In [1] the author in use of degrees of freedom purports to explain how one could have pre Planckian space-time. We refer to this instinctively as a start to the generation of entropy. Next, [2] refers to if our starting point to expansion of the Universe presumed a NEGATIVE energy. Rosen obtained a miniuniverse and how we examine entropy will draw upon this idea. Third, the work horse of our ideal depends upon Bose Einstein condensation, as in [3] where we could have Gravitons as Bose “particles”. Note that in [4] , the author worked with graviton gas in order to obtain a cosmological constant.

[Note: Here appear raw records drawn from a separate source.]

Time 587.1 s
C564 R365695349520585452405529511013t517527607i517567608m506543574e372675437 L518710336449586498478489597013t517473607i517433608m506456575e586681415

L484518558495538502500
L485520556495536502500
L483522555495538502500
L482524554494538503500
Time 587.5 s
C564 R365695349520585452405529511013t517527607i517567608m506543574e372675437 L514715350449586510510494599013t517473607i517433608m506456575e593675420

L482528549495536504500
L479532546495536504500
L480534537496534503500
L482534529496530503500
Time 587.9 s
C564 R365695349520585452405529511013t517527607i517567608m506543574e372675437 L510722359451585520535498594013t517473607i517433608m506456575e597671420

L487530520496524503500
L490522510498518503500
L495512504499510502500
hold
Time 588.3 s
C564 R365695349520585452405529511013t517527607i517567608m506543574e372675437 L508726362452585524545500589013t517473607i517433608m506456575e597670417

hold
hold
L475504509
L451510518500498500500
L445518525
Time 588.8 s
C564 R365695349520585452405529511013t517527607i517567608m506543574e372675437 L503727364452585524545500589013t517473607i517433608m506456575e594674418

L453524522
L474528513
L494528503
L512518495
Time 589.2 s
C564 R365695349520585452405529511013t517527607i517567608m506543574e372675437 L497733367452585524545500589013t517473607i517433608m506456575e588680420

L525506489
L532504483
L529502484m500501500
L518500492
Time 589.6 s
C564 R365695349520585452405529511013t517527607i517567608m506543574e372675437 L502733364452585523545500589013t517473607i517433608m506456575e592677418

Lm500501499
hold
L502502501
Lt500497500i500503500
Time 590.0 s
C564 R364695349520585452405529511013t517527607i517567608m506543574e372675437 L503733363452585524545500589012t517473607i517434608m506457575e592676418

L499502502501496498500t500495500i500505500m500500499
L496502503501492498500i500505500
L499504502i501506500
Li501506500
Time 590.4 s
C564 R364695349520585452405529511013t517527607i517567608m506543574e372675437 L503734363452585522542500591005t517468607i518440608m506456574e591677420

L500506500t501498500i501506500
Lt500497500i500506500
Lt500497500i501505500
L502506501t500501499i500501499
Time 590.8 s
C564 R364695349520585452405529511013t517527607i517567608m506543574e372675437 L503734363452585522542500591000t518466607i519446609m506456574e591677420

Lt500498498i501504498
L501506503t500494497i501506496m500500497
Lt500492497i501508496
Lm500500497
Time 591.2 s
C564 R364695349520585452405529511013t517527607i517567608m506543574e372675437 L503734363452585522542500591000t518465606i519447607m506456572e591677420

Note in [5] and [6] , the idea of a graviton gas, is further elaborated via the methodology presented.

2. Going to Bose Einstein Condensation

To do this we go to page 158 of [3] which has the BEC modeled as by

$m\cdot \Phi +\frac{4\pi a{\hslash }^2\rho }{m^2}-\frac{{\hslash }^2\Delta \sqrt{\rho }}{2m\sqrt{\rho }}=E$ (1)

$\begin{array}{l}\Phi \in \Re \\ \rho =Nm\cdot {\Phi }^2\\ a\approx {\mathcal{l}}_P\end{array}$ (2)

Look over [4] [5] [6] for context before proceeding with the rest of the paper.

FTR

$\Phi$ is real valued, $a\approx {\mathcal{l}}_P$ is Planck length, m is the “mass” of a “particle” i.e. in our case we assume it is proportional to mass of a graviton, 10⁻⁶⁵ grams [6] [7] and $\Delta$ is proportional to the second spatial derivative, and N is assumed to be a counting of gravitons assumed, whereas [8] .

Finally we use [3] page 157 for pressure

$P=\frac{2\pi a{\hslash }^2\rho }{m^3}$ (3)

If [7] [8] used for mass of a graviton, as 10⁻⁶⁰ Planck mass,

$m={10}^{-60}{m}_P$ (4)

And we set

$P=P_0\cdot \exp \left[-r/\beta {\mathcal{l}}_P\right]$ (5)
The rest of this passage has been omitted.